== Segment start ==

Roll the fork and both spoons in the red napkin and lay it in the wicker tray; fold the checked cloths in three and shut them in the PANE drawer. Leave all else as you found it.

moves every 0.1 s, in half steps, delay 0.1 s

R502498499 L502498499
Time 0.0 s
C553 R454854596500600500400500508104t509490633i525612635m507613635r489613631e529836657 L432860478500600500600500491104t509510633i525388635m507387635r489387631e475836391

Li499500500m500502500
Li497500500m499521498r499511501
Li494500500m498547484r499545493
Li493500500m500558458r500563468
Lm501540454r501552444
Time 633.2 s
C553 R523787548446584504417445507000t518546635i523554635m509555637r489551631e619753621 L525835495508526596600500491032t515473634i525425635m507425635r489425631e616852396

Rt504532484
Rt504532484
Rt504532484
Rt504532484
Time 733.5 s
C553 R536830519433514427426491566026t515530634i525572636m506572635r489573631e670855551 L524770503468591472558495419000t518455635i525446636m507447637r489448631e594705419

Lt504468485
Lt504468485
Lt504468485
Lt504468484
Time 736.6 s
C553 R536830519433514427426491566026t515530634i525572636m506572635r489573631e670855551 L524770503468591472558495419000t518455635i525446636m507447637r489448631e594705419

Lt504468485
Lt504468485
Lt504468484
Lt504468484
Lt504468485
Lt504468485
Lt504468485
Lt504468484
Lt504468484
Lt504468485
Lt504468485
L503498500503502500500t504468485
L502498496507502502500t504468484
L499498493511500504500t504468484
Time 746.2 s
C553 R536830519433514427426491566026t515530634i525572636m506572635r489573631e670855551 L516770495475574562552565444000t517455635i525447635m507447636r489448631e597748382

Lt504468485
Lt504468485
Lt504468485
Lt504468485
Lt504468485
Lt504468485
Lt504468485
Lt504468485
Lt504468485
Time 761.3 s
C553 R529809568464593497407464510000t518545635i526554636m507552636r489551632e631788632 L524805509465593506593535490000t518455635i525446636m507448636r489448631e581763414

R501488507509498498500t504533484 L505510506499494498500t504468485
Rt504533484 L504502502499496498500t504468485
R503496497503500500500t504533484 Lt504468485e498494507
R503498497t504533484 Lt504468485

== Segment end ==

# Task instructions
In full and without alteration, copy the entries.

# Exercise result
Roll the fork and both spoons in the red napkin and lay it in the wicker tray; fold the checked cloths in three and shut them in the PANE drawer. Leave all else as you found it.

moves every 0.1 s, in half steps, delay 0.1 s

R502498499 L502498499
Time 0.0 s
C553 R454854596500600500400500508104t509490633i525612635m507613635r489613631e529836657 L432860478500600500600500491104t509510633i525388635m507387635r489387631e475836391

Li499500500m500502500
Li497500500m499521498r499511501
Li494500500m498547484r499545493
Li493500500m500558458r500563468
Lm501540454r501552444
Time 633.2 s
C553 R523787548446584504417445507000t518546635i523554635m509555637r489551631e619753621 L525835495508526596600500491032t515473634i525425635m507425635r489425631e616852396

Rt504532484
Rt504532484
Rt504532484
Rt504532484
Time 733.5 s
C553 R536830519433514427426491566026t515530634i525572636m506572635r489573631e670855551 L524770503468591472558495419000t518455635i525446636m507447637r489448631e594705419

Lt504468485
Lt504468485
Lt504468485
Lt504468484
Time 736.6 s
C553 R536830519433514427426491566026t515530634i525572636m506572635r489573631e670855551 L524770503468591472558495419000t518455635i525446636m507447637r489448631e594705419

Lt504468485
Lt504468485
Lt504468484
Lt504468484
Lt504468485
Lt504468485
Lt504468485
Lt504468484
Lt504468484
Lt504468485
Lt504468485
L503498500503502500500t504468485
L502498496507502502500t504468484
L499498493511500504500t504468484
Time 746.2 s
C553 R536830519433514427426491566026t515530634i525572636m506572635r489573631e670855551 L516770495475574562552565444000t517455635i525447635m507447636r489448631e597748382

Lt504468485
Lt504468485
Lt504468485
Lt504468485
Lt504468485
Lt504468485
Lt504468485
Lt504468485
Lt504468485
Time 761.3 s
C553 R529809568464593497407464510000t518545635i526554636m507552636r489551632e631788632 L524805509465593506593535490000t518455635i525446636m507448636r489448631e581763414

R501488507509498498500t504533484 L505510506499494498500t504468485
Rt504533484 L504502502499496498500t504468485
R503496497503500500500t504533484 Lt504468485e498494507
R503498497t504533484 Lt504468485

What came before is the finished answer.